Just dumb question why paralel conection ?
More watt for safety ? More stable because more area ?

[RobK_NL]

why paralel conection ?

By combining resistors with opposing temperature coefficients, a set can be obtained with a much lower temperature coefficient than a single resistor.

Also, four devices in parallel means less self heating, thus higher stability.

[zlymex]

......
Just dumb question why paralel conection ?
More watt for safety ? More stable because more area ?

@RobK_NL said it all.

As for the might be extended question, why 4 instead of 2? 4 can compensate two parameters while 2 can compensate only one.

Why parallel connection instead of series connection? That will depend on what range of values the designer think are the best. Fluke use two 4.05k in series in 5450A indicating 4k is better than 16k. I really don't know fluke think 40k is better than 2.5k. Another reason for this is mechnically easy to construct.

[Alex Nikitin]

Thank you zlymex, your photos did help me to part with not so small amount of money and purchase the 742A-10K.

Cheers

Alex

[Edwin G. Pettis]

To RobK_NL, el al,

Your answer is not quite correct, these resistors are 'selected' out of a larger batch of resistors possibly made from the same spool of alloy (in most cases), the TCR normally should not vary that much from resistor to resistor although that can be affected by manufacturing processes.  Some manufacturer's end results may have variances of several PPM in TCR.  With sloppy TCR results, TCR selection becomes much more important.  Depending on the alloy's heat treatment, the TCR can have either +, - or ± TCR relative to above or below the 23°C reference.  Most of the TCRs I've seen that are used for these standard resistors fall into the ± TCR category which allows them to do a bit of 'selection' of TCR, as their manufacturing processes tends to produce a small range of ±TCR values.  One drawback of this melding of resistors to produce a low TCR around the reference temperature is the likely hood of nonlinear TCR with temperature, this generally doesn't present too much of a problem within the 'normal' ±3°C to ±5°C range.  Vishay makes use of this technique in part to minimize TCR over a restricted range of temperature but it is rarely a linear TCR curve.  If you have seen the TCR curve of an SR-104, it tends to have a slightly parabolic curve to it around the 23°C reference temperature, this is because it is made up of multiple resistors and each one of them has a nonlinear TCR curve so the end result is a nonlinear TCR curve with temperature.

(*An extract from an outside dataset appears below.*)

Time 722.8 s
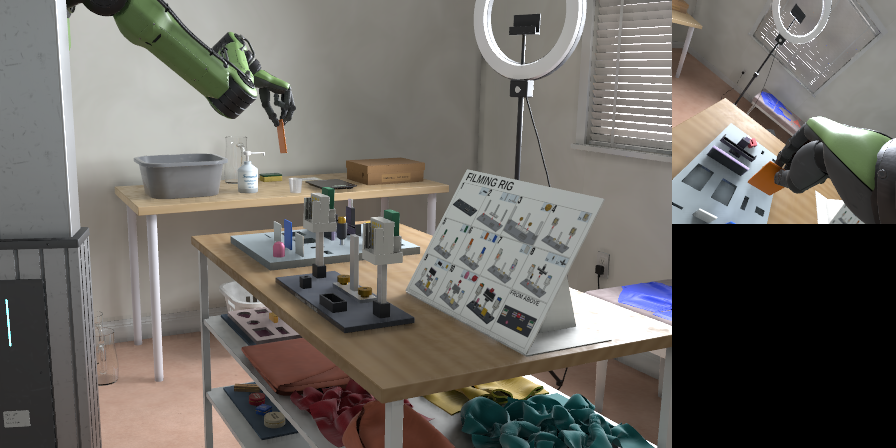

A single resistor can be made with a very low TCR as well, it doesn't have to be multiple resistors.  Multiple resistors in modern resistor standards are used as more of a convenience than necessity because of the manufacturing procedures.

Self-heating is a result of power dissipation in the resistor, stability is defined as the drift of a resistor's value with time, this can be anything from sitting on a shelf to power cycled, temperature cycled or just on all the time.  Self-heating will slide the resistor up the TCR curve but when removed the resistor should return to the same or nearly the same value depending on the stability with power figure.  Resistor standards, particularly primary types require kid glove care, while power dissipation of 100mW is generally of no concern, power is kept to a minimum to prevent possible significant changes in value, Manganin is considerably more sensitive in this respect than Evanohm standards.  Primary standards like the SR-104's stability is just about the same as shelf stability given the normal care it is supposed to have.  The small amount of self-heating should not be a significant factor in these larger standards.  Transfer grade standards are almost always made of single resistors with low TCRs although very high value standards can be made up of multiple resistors such as the SR-1050 10Meg unit which has three main resistors per step.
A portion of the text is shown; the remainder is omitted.